Starbucks sales forecast reduced due to Gaza-linked boycott
Starbucks lowers its sales forecast due to boycotts in the US and the Middle East, shifting from a forecasted 10-12% growth to 7-10%.
Starbucks has lowered its annual sales forecasts and failed to meet market expectations due to boycotts in both the US and the Middle East. The company reported a "significant impact on traffic and sales" in the Middle East after calls to boycott the brand began soon after the launch of the ongoing Israeli genocide in the Gaza Strip.
CEO Laxman Narasimhan mentioned during a post-quarterly earnings conference call that the boycott has affected the chain beyond the Middle East and in the United States as well.
Reports indicate that Starbucks has witnessed a decrease in customer traffic at its US stores starting in mid-November. Narasimhan stated that the company's performance during the first quarter of the 2024 fiscal year did not meet the projections set by analysts.
Starbucks reported figures that were lower than estimated across its business operations, despite a 5% increase in comparable sales in US stores. While the company achieved a record revenue of $9.43 billion in the first fiscal quarter of 2024, its sales outlook for the remainder of the year was downgraded due to weakening spending in Chinese and other markets.
Reports showed that instead of the previously forecasted revenue growth of 10% to 12%, the chain was now expected to grow between 7% and 10%.
Significantly, following the announcement of the results, Starbucks shares rose by 3%, possibly because investors had anticipated a worse financial performance. However, compared to a year ago, Starbucks shares were still 11% lower.
Boycotting works: Starbucks loses $11bln in market value
Earlier last month, and at the end of 2023, it was reported that Starbucks had lost almost $11 billion in market value, due to intense boycotts and employee strikes in support of Palestine, in addition to a lukewarm holiday promotion.
To counter the losses Starbucks surely predicted, and as the holidays approached, the corporation announced its Red Cup Day; a marketing strategy that gives consumers the chance to receive a free reusable holiday cup with every purchase. However, since the announcement of the promotion in mid-November, Starbucks saw a decline of 8.96 percent in its shares, which equals $10.98 billion in losses, the lowest it has ever experienced since 1992.
This was because of the recent global call to boycott brands and franchises that directly or indirectly benefit "Israel" economically. The Starbucks employee union was transparent in its support for Palestine, as "Israel" launched a genocide in Gaza in October, and took the opportunity to demand better work conditions, including scheduling and the freedom to negotiate contracts. Since then, employee strikes have been consistent.
As a result, the brand found that its reputation is at stake.
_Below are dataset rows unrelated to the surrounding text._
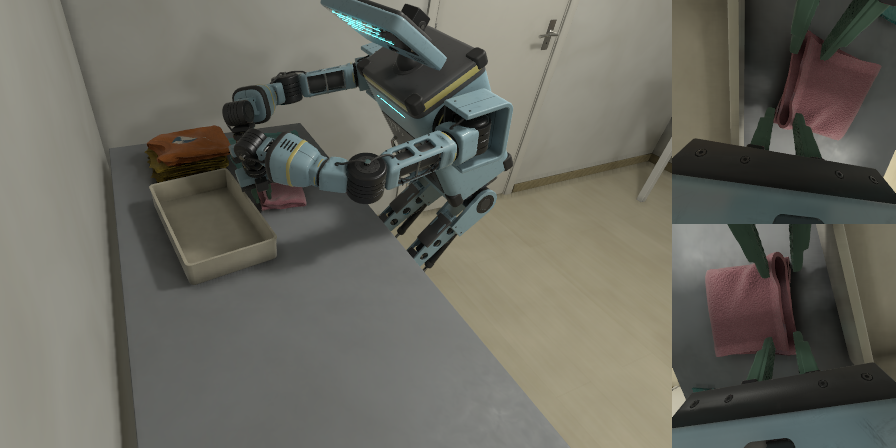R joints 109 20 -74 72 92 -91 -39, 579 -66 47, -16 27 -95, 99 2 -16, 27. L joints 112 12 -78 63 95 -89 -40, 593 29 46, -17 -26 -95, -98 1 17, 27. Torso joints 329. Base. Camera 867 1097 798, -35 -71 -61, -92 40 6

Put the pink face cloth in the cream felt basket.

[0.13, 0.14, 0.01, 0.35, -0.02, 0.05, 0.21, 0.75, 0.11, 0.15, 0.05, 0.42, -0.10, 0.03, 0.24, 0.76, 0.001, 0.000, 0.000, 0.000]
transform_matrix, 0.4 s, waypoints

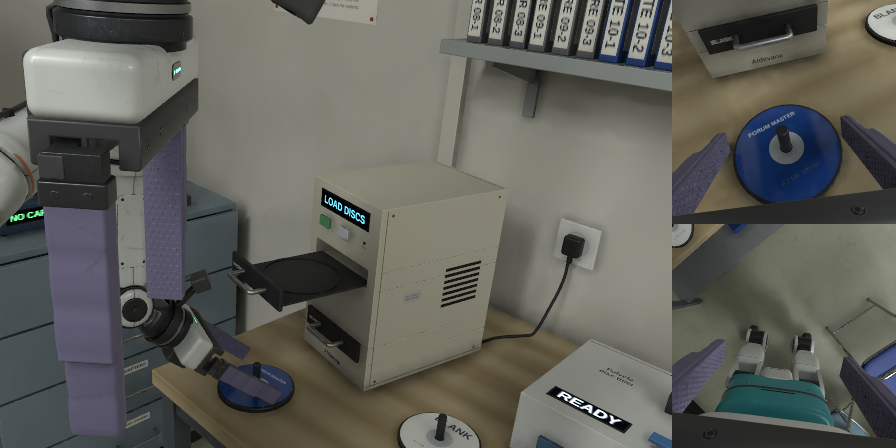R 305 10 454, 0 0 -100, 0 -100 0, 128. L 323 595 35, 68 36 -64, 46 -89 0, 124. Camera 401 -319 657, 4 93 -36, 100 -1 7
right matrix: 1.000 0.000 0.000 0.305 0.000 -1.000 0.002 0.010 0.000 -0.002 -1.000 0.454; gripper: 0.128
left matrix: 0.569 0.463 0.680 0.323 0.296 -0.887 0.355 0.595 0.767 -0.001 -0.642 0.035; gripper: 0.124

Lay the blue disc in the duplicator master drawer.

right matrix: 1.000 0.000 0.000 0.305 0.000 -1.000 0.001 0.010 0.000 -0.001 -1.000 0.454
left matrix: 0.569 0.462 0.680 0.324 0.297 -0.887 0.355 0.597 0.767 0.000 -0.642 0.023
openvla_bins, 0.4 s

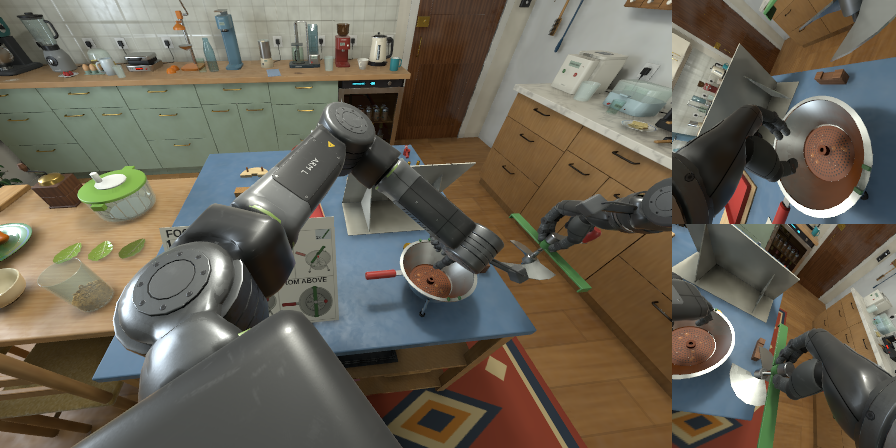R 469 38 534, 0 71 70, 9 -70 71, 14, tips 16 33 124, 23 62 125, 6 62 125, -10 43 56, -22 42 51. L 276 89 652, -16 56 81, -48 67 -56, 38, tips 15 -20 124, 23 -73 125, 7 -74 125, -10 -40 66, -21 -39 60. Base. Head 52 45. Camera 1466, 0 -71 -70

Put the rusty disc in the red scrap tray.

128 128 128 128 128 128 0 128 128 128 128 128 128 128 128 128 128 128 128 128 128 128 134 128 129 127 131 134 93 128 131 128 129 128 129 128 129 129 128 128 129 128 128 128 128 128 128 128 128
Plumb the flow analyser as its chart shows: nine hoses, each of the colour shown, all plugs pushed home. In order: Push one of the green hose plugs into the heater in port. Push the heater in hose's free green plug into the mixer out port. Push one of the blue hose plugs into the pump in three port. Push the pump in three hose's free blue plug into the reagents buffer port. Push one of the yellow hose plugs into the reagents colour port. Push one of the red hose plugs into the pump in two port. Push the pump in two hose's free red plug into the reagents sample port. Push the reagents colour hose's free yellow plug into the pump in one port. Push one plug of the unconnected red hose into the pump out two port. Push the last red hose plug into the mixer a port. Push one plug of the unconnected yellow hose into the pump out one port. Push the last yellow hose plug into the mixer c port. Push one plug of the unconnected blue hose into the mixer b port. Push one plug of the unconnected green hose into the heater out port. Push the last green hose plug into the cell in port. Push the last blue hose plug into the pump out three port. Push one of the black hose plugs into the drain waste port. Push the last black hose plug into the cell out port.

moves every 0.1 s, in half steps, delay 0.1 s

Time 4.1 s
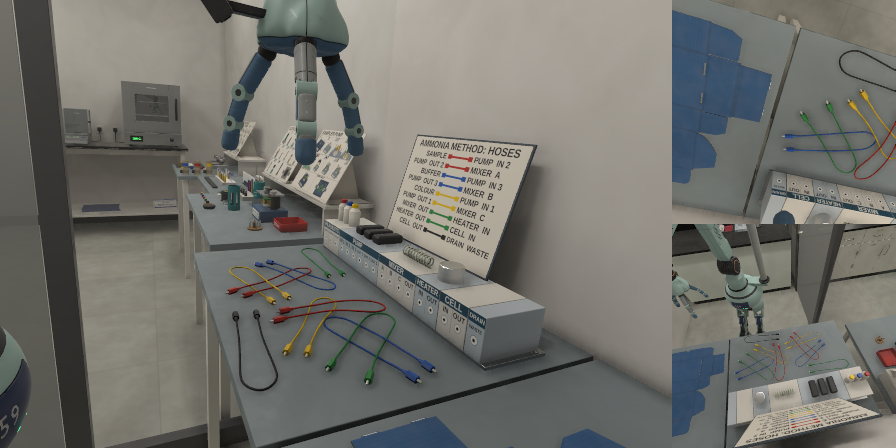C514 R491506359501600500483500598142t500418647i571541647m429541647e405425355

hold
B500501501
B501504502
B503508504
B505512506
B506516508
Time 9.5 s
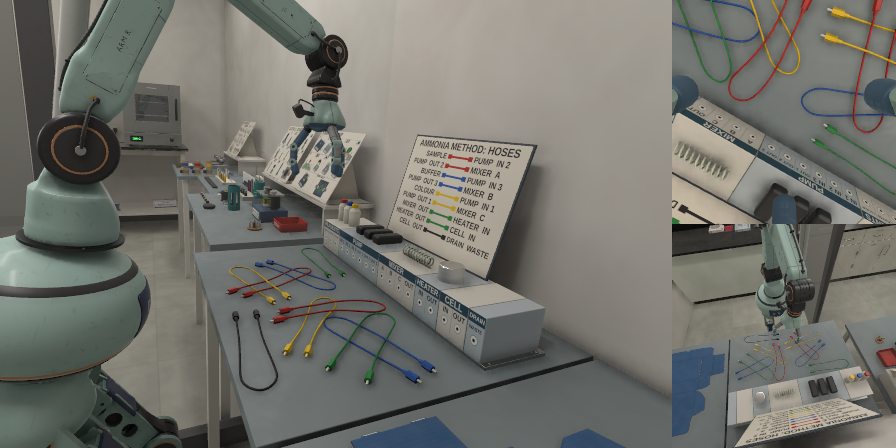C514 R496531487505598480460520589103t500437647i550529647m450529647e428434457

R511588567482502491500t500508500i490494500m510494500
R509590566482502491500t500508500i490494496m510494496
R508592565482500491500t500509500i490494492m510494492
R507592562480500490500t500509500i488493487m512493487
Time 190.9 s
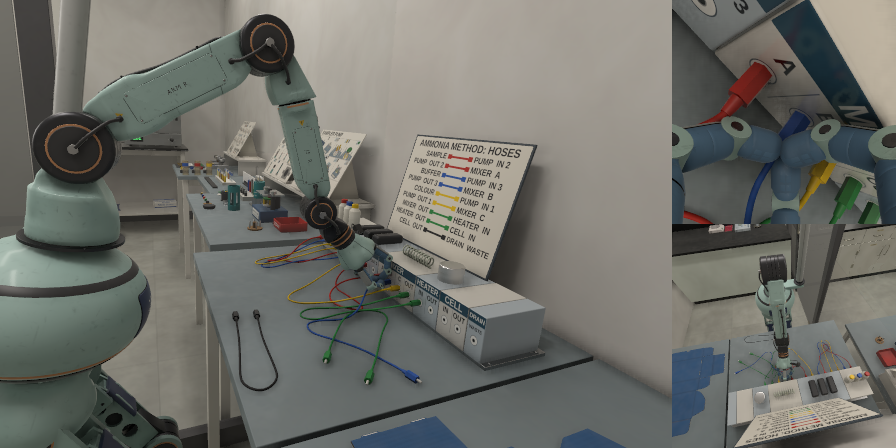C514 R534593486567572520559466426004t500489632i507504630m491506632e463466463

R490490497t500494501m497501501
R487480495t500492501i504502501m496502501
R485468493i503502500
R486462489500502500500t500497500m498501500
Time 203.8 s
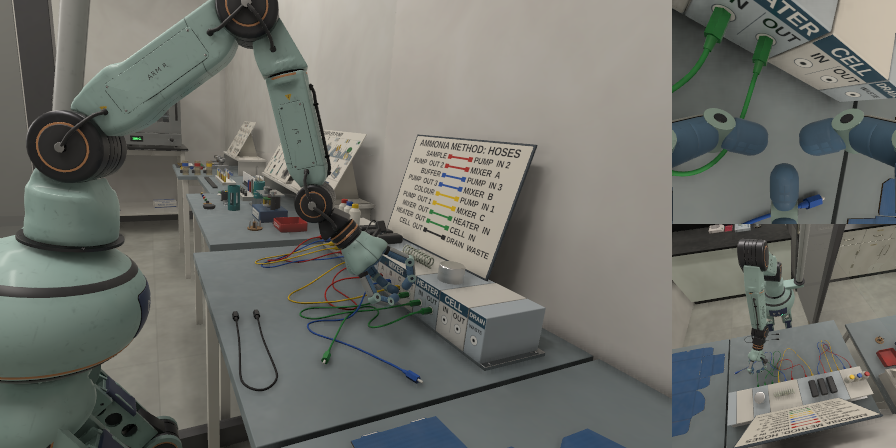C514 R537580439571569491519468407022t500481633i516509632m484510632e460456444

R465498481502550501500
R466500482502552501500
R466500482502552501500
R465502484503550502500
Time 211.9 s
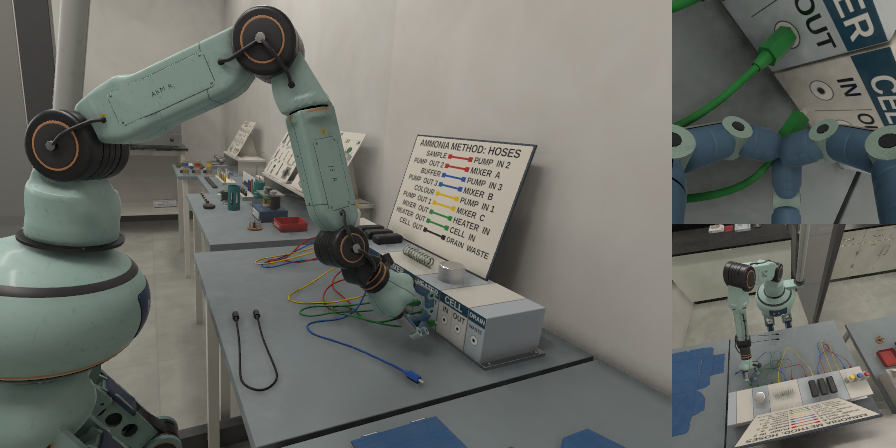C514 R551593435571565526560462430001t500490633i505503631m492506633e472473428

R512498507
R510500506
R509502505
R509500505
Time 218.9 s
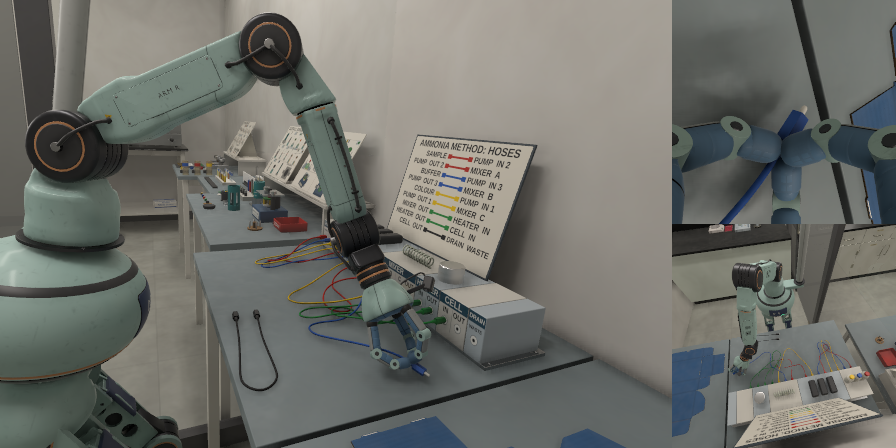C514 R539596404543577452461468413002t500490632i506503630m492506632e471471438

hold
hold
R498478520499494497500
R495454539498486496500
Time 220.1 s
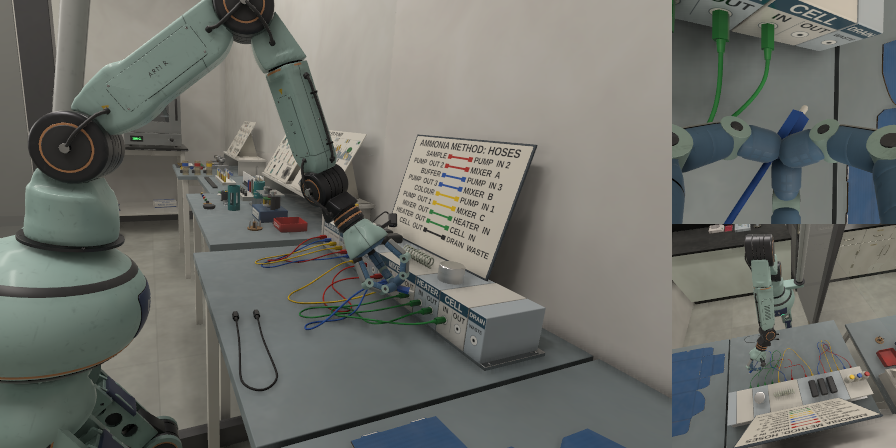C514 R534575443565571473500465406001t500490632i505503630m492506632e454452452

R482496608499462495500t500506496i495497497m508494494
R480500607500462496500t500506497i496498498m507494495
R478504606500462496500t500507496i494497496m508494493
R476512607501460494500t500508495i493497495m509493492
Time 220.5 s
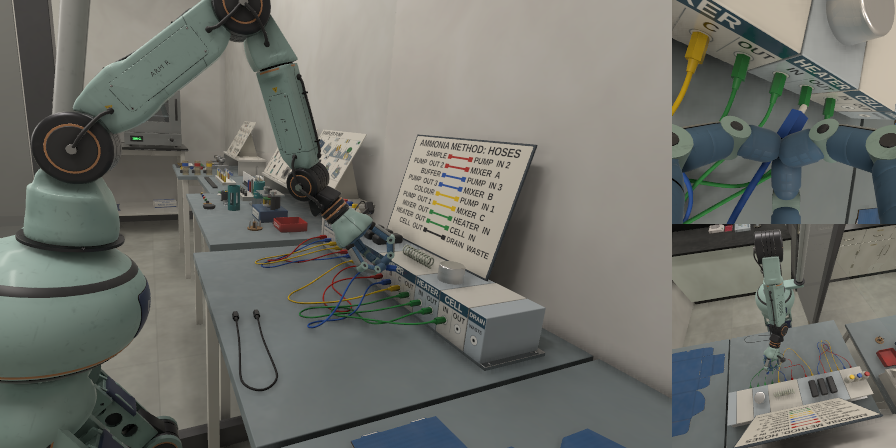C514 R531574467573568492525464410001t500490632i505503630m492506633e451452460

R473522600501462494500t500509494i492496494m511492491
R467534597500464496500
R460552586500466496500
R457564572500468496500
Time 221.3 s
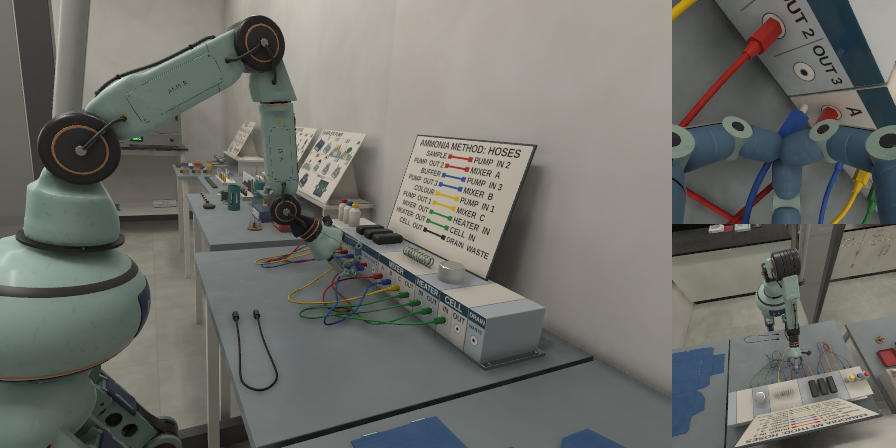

Despite the loss in value, both economic and social, Starbucks CEO Laxman Narasimhan was positive Starbucks could turn its image back around and make a comeback from the "macroeconomic challenges" it has been facing.
However, the statistics then indicated otherwise, as the franchise's efforts were inconsistent with the results they had brought the years before. For example, last year, Red Cup Day resulted in an 81 percent increase in consumption compared to only a 31.7 percent increase this year.